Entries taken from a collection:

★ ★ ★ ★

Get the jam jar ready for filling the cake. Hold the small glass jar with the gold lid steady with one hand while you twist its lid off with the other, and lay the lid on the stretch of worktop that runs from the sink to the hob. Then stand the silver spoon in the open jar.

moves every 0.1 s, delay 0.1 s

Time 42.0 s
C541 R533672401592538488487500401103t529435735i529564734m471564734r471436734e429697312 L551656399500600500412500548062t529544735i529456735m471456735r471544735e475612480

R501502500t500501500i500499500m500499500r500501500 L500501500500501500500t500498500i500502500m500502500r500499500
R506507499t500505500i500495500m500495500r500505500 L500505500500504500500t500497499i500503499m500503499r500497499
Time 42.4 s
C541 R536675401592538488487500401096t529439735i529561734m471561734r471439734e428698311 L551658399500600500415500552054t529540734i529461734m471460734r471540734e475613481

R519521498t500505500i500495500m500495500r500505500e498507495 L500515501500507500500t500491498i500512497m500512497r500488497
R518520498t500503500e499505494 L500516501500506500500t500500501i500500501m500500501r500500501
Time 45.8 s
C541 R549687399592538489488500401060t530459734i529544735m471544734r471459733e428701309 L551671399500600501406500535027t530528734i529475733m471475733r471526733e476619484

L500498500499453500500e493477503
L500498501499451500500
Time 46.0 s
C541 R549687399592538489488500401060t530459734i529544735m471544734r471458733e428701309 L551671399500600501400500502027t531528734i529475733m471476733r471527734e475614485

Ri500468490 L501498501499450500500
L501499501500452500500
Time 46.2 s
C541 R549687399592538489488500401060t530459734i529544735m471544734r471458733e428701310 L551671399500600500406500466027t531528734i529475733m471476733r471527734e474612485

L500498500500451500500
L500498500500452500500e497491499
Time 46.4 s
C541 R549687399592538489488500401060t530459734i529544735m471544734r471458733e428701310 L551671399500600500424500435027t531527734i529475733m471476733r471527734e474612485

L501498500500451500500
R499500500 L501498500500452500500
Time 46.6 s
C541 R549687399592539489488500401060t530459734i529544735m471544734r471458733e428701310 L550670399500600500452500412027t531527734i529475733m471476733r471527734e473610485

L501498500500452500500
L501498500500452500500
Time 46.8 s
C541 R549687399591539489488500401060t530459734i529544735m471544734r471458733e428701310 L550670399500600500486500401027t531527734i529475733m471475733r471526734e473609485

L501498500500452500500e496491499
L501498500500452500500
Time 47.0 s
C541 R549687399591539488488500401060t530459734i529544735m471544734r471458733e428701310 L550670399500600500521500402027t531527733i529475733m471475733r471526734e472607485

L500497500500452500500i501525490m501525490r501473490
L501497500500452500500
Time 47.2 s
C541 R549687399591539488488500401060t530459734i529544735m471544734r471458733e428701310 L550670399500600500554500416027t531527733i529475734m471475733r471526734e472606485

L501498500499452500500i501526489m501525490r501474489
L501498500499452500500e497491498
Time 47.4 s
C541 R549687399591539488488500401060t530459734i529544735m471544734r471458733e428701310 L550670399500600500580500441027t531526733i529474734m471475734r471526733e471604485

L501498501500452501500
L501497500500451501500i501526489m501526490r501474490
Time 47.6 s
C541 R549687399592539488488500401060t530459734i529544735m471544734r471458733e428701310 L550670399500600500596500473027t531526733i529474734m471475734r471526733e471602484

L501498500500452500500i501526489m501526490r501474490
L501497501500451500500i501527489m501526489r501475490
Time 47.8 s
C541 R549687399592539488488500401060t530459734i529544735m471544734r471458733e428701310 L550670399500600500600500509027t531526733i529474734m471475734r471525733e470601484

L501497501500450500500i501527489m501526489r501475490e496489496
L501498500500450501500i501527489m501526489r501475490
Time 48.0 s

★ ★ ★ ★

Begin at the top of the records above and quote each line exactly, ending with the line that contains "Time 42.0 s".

Get the jam jar ready for filling the cake. Hold the small glass jar with the gold lid steady with one hand while you twist its lid off with the other, and lay the lid on the stretch of worktop that runs from the sink to the hob. Then stand the silver spoon in the open jar.

moves every 0.1 s, delay 0.1 s

Time 42.0 s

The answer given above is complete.